Sst2 immunohistochemistry

Sst2 receptors were detected using immunohistochemistry, as described before (16,17,18,24,25). All samples were tested with the polyclonal sst2-specific antibody R2-88 (generously provided by Dr. A. Schonbrunn, Houston, TX), with the commercially available polyclonal sst2-specific antibody SS-800 (Gramsch Laboratories, Schwabhausen, Germany) and with the rabbit monoclonal antibody UMB-1 (SS-8000RM; Biotrend GmbH, Cologne, Germany) (17,21). Four-micrometer-thick formalin-fixed, paraffin-embedded tissue sections were used. As reported previously (18), the best antigen retrieval method for R2-88 and UMB-1 immunohistochemistry was boiling in the microwave in presence of a 5% urea buffer (pH 9.5). For SS-800 immunohistochemistry, boiling in the microwave in the presence of a 10 mm citrate buffer (pH 6.0) was preferable (17,21). Both R2-88 and SS-800 were applied in a 1:1000 dilution, whereas a 1:100 dilution was necessary for UMB-1. The secondary antibody was a biotinylated goat antirabbit Ig (1:200 dilution). Antibody binding was visualized using the Vectastain Elite ABC kit (Vector Laboratories, Burlingame, CA). Staining was carried out with diaminobenzidine and counterstaining with hemalum. For specificity control, the primary antibodies were preadsorbed with 100 nm of the corresponding antigen peptide. In all experiments, a well-characterized gastro-enteropancreatic neuroendocrine tumor strongly expressing sst2 as determined by receptor autoradiography was included as positive control. As controls for membranous or internalized sst2, AR42J tumor tissue and pancreas from rats injected either with saline or with [Tyr3] octreotate, respectively (16), were analyzed in parallel.

Receptor autoradiography

In all cases with available fresh-frozen tumor tissues, somatostatin receptor autoradiography was carried out as described before (26).
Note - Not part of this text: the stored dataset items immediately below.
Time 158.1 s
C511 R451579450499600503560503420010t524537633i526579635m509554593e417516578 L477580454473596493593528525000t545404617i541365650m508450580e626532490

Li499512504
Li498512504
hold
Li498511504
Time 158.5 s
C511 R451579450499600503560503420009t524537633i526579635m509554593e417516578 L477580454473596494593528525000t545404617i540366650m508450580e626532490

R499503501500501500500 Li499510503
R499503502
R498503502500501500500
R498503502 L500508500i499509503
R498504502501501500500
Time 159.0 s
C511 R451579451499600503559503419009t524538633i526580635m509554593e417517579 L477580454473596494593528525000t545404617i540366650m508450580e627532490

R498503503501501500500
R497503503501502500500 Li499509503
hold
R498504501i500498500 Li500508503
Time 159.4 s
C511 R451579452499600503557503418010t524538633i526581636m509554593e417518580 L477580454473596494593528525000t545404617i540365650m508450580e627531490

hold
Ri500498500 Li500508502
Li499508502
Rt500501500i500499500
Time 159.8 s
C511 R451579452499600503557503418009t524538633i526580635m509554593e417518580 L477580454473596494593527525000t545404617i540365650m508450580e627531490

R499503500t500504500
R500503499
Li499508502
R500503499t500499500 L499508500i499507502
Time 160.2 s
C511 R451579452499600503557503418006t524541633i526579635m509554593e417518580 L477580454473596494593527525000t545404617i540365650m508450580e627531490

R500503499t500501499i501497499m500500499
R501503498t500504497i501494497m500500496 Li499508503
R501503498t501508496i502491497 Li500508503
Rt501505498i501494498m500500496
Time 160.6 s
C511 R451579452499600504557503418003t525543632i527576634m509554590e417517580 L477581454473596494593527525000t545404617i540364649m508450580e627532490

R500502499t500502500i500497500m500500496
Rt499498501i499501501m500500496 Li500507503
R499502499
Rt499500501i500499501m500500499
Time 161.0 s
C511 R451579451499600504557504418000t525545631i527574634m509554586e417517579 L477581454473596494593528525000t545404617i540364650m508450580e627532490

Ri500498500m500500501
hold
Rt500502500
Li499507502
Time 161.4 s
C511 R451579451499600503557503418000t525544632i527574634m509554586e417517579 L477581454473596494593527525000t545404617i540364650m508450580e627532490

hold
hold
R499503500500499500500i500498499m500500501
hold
Briefly, 20-μm-thick frozen tissue sections were cut from each of the collected tumor samples and were incubated for 2 h at room temperature with the sst2-preferring somatostatin radioligand 125I-labeled [Tyr3] octreotide (26). Nonspecific binding was determined in serial tissue sections incubated with the radioligand in the presence of 100 nm octreotide. The slides were subsequently exposed to Kodak Biomax MR films for 7 d at 4 C. Receptor quantification was performed as previously described (26).

Immunoblotting

Approximately 50–100 mg fresh-frozen neuroendocrine tumors was cut into small pieces, partially thawed, and washed in ice-cold PBS containing protease inhibitors (1 mm phenylmethylsulfonyl fluoride, 10 μg/ml soybean trypsin inhibitor, 10 μg/ml leupeptin, 5 μg/ml aprotinin, and 50 μg/ml bacitracin), incubated for 30 min at 4C in ice-cold homogenization buffer [20 mm HEPES, 150 mm NaCl, 5 mm EDTA, 3 mm EGTA, and 4 mg/ml dodecyl β-d-maltoside (pH 7.6)] containing protease inhibitors, and then homogenized and lysed in a precooled Dounce homogenizer. The lysate was subsequently clarified by centrifugation at 16,000 × g and 4 C for 30 min and then subjected to partial purification by wheat germ agglutinin-agarose treatment. The adsorbed glycoproteins were eluted at 60 C for 15 min in SDS-PAGE sample buffer containing 10% 2-mercaptoethanol and then resolved on a 10% SDS-polyacrylamide gel. Resolved proteins were transferred to polyvinylidene difluoride membrane. The membrane was blocked for 2 h with 5% nonfat dry milk in Tris buffered saline-Tween [TBS-T: 20 mm Tris-HCl, 150 mm NaCl, 0.1% Tween 20 (pH 7.4)], and then incubated over night at 4 C with the sst2-specific antibody R2-88 (1:10,000) in TBS-T. Immunoreactive proteins were detected with a donkey antirabbit-F(ab′)2 conjugated with horseradish peroxidase (1:10,000) in TBS-T, and the ECL chemiluminescent antibody detection system (GE Healthcare, Little Chalfont, UK). As positive control, lysates of HEK-sst2 cells were used and treated as described above for the lysates of the neuroendocrine tumors.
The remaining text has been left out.